Can anyone please explain what is wrong here?

I and M are integers and ZI is IMPLICIT REAL*8
So, I think this is okay the following line:

ZI = DCOS(FLOAT(2*( I - 1) + 1)*3.1415927/FlOAT(2*M))

but I got:

Error: ‘x’ argument of ‘dcos’ intrinsic at (1) must be double precision

Any help is appreciated.
Regards

Wow, there is a lot to unpack in that statement, and many of the
suggestions in this thread are off mark.

First, it does not matter what is the type or kind of ZI. The expression
on the right is evaluated as it stands regardless.

Second, you almost certainly should not be using specific intrinsic
functions such as DCOS, FLOAT, DFLOAT, DBLE, and so on as many have
suggested. There are times to use those kinds of functions, when
purposely doing mixed-precision arithmetic, but your application is
probably not one of those.

So how should this be written if you want to have simple and robust
code? First, the value of PI in the expression above is single
precision. That is, it is the default real kind. If you want extended precision, then you should either declare the constant appropriately or
you should specify the appropriate kind of the literal constant and add
in the missing digits. Let's do it like this, not because this is
inherently better than other approaches, but because no one else has
suggested this yet.

integer, parameter :: wp = selected_real_kind(14)
REAL(WP), PARAMETER:: PI = 4 * ATAN(1.0_wp)

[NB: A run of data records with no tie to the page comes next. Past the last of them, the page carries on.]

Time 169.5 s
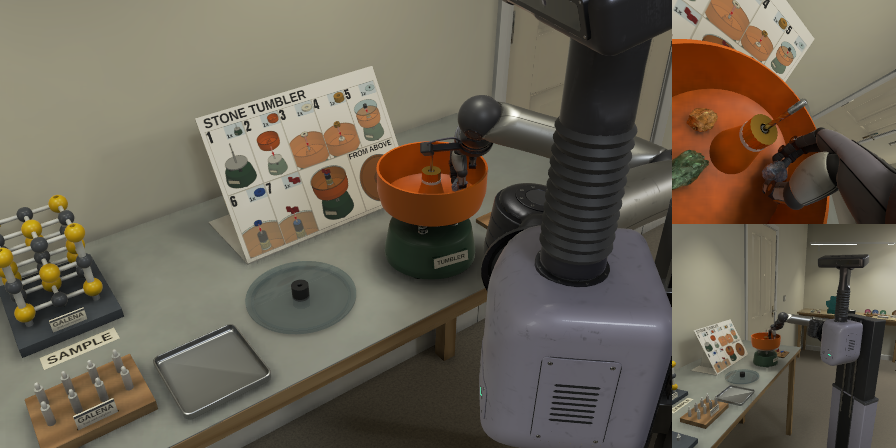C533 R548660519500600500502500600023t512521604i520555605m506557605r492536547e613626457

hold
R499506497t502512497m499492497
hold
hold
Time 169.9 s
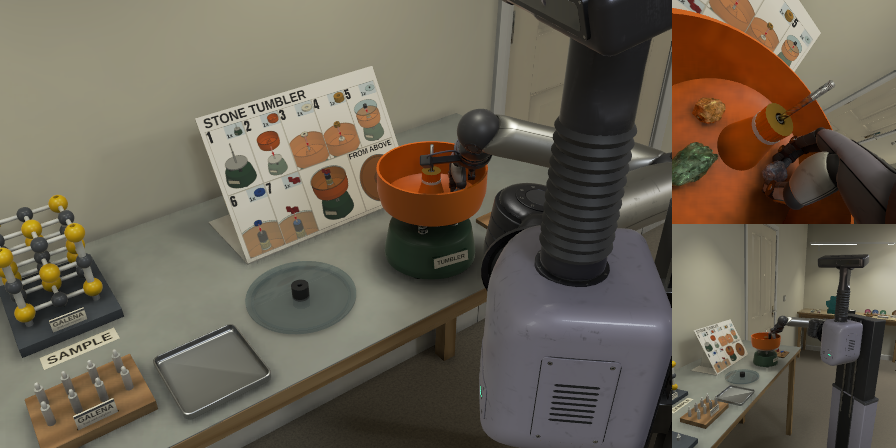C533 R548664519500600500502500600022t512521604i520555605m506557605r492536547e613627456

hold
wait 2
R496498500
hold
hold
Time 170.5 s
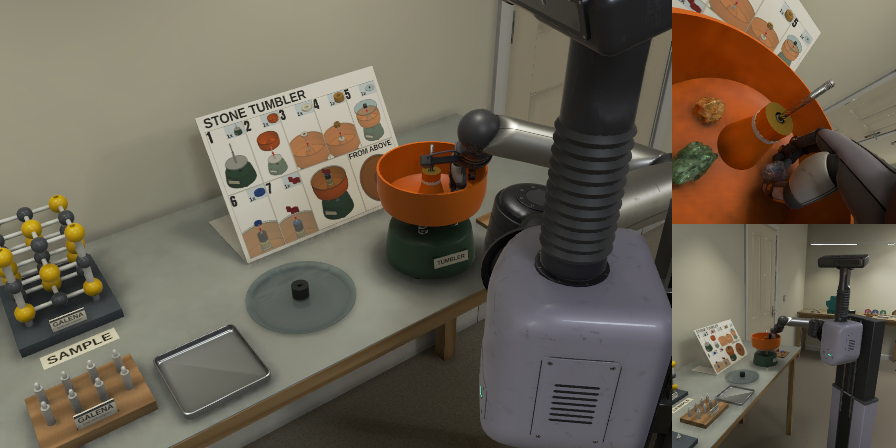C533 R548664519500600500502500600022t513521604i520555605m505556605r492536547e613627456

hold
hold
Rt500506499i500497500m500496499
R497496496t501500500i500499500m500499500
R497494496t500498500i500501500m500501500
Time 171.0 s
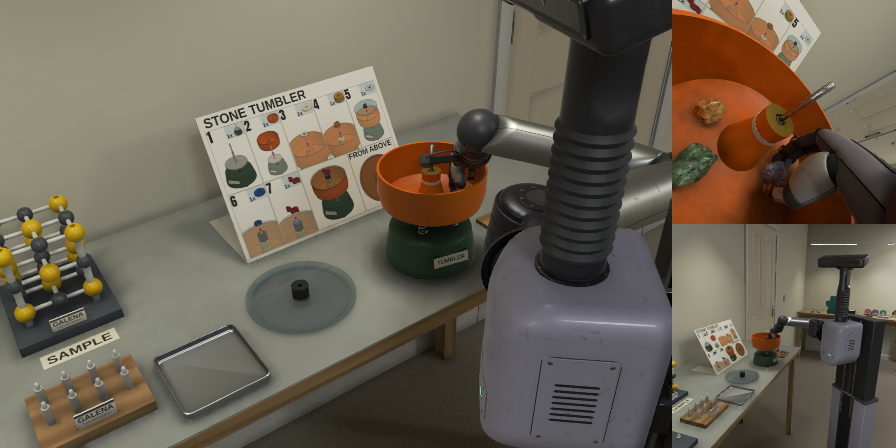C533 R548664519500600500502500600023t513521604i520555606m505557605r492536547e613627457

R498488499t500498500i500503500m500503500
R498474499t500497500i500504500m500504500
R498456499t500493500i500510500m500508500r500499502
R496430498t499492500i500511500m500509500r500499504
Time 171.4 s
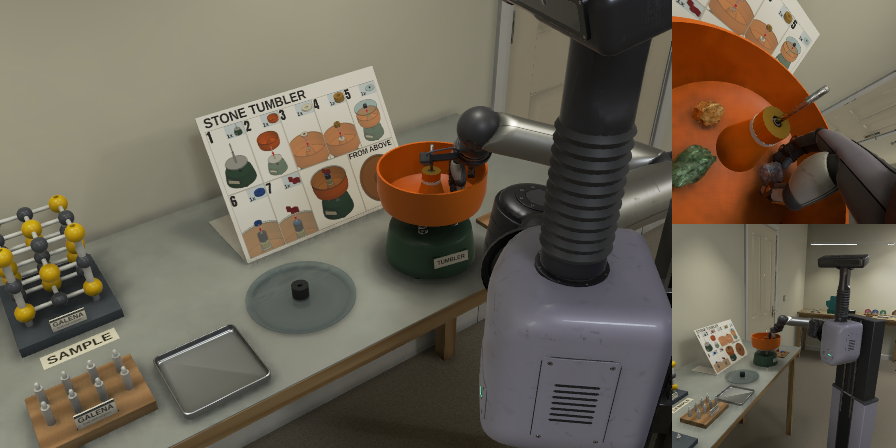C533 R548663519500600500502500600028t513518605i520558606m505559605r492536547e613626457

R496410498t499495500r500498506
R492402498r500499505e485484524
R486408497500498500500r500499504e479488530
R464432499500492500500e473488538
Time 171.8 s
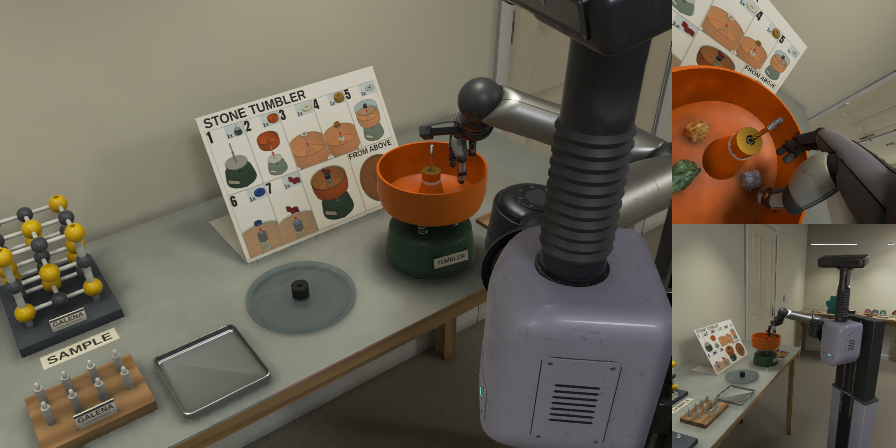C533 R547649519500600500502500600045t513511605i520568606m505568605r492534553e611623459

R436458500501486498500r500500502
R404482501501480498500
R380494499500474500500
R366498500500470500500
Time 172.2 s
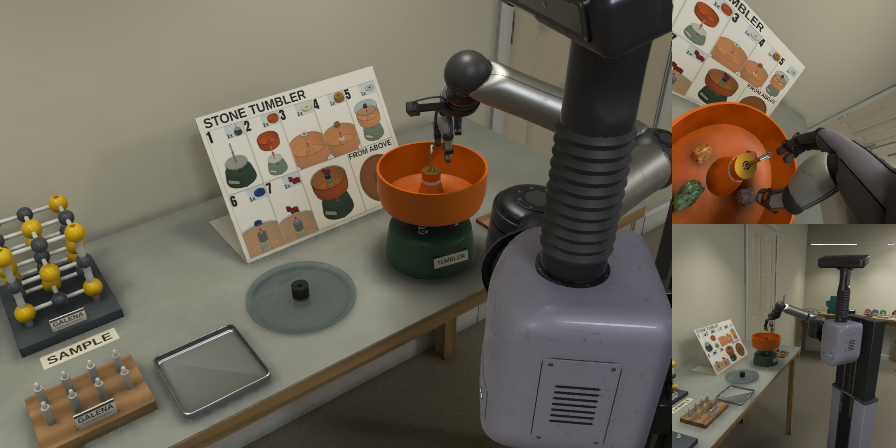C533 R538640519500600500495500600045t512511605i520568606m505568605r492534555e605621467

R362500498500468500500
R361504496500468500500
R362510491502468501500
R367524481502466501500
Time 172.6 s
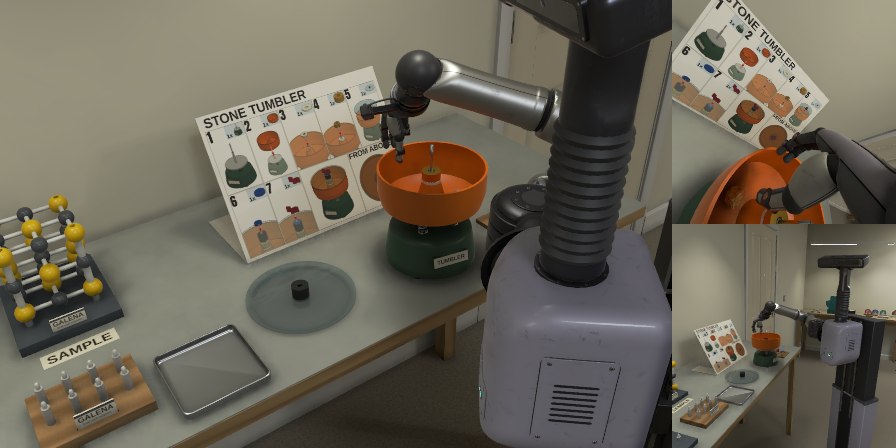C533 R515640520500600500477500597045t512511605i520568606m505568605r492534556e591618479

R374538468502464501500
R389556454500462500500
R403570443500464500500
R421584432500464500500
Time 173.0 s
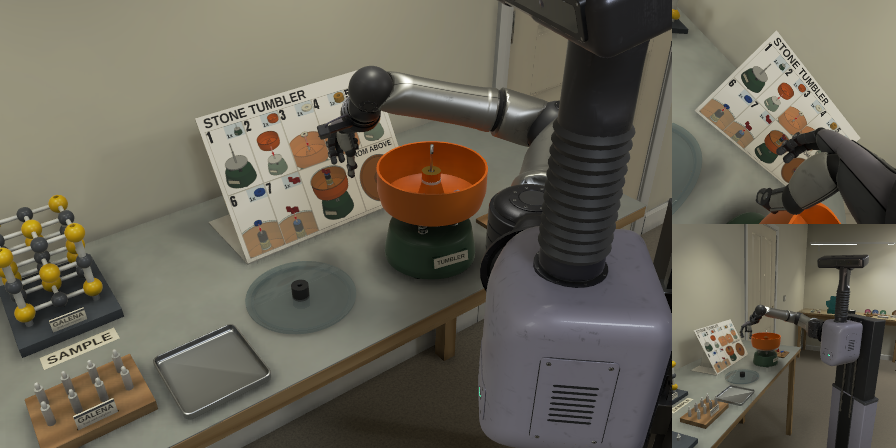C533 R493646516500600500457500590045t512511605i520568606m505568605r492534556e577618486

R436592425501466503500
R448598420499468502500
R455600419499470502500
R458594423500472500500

The wp parameter is appropriate for double precision on many machines,
but that is a way to specify the minimum precision independently of what
your compiler thinks is the default. That is more or less the modern
standard equivalent to REAL*8. You could also declare things like

integer, parameter :: wp = kind(1.0d0)

to force the working precision to be what your compiler thinks is double precision. Or, you could declare it as

integer, parameter :: wp = kind(ZI)

where ZI has been declared elsewhere, maybe in a module, but you might
not know what it is, you just know that you want to be consistent with
that kind. With the appropriate kind defined, you could also specify the literal constant as, for example,

3.1415926535897931_wp

either in a parameter definition or in the original expression itself. I
don't really recommend that latter option, but if you wanted to do that,
it would at least be better than specifying the literal constant to have
the incorrect kind.

In any case, once PI is defined to be of the correct type and kind for
the expression you want to evaluate, and to have the correct value for
that kind. Then you can evaluate the expression as

ZI = COS( (2*( I - 1) + 1) * PI / (2*M))

The COS intrinsic is generic, so it evaluates its result to be
consistent with whatever its argument is. What is that? Fortran has well defined rules for evaluating expressions of mixed type. In that
expression, the (2*(I-1)+1) will be evaluated as an integer expression
because it is enclosed in parentheses. The kind will be KIND(I), which
is probably whatever the compiler thinks is the default integer kind. If
the values don't get too big, that will be fine. If they get up around
10**9 or so, then you might need to worry about integer overflow, which
is usually silent at runtime, so you should beware of that. Similarly,
the (2*M) part of the expression is also evaluated as an integer
expression of KIND(M). Without further knowledge of the declarations,
that is all that we can say about the integer factors in the expression.
If I or M are nondefault kind, say they are 64-bit integers, then the expressions will be evaluated with the higher precision of that kind or
the default kind. That is, either the value of I will be converted to
the default kind, or the default kind values of 2 and 1 will be
converted to the declared kind of I or M. The language gives you control
over those conversions if you don't want the default behavior. The
advantage of avoiding the specific intrinsic functions is that in the
future if the kind values need to change, say because some compiler has different defaults, then you only need to change the wp parameter
declaration to get the correct results, you don't need to go back into
the code and change each occurrence in each expression of a
kind-specific intrinsic function. If you take care and write your code
the right way, then that wp parameter can be changed in a single place,
and that change will propagate throughout your entire program with no
further manual changes.

Then an expression equivalent to

K*PI/L

is evaluated, where K and L are the values of those integer expressions
of their appropriate kinds. The compiler is free to evaluate that in
either of two ways, (K*PI)/L or as K*(PI/L). In the first case, the
value of K is converted to a real value with the same kind as PI, the multiplication is done with that precision. Then the value of L is
converted to real with kind(PI) and the final division is performed. The
other option is to convert L first, then divide, then convert K, and
then multiply the result. There usually isn't any need to specify which
of those are chosen, so you can let the compiler decide. It might be
able to optimize those operations a little by reusing a register value,
or perhaps by reusing a previous conversion from a nearby statement. You
may not get the same value for those two expressions, but they should be
the same except possibly for the last bit or two, which is really all
you can expect from floating point arithmetic.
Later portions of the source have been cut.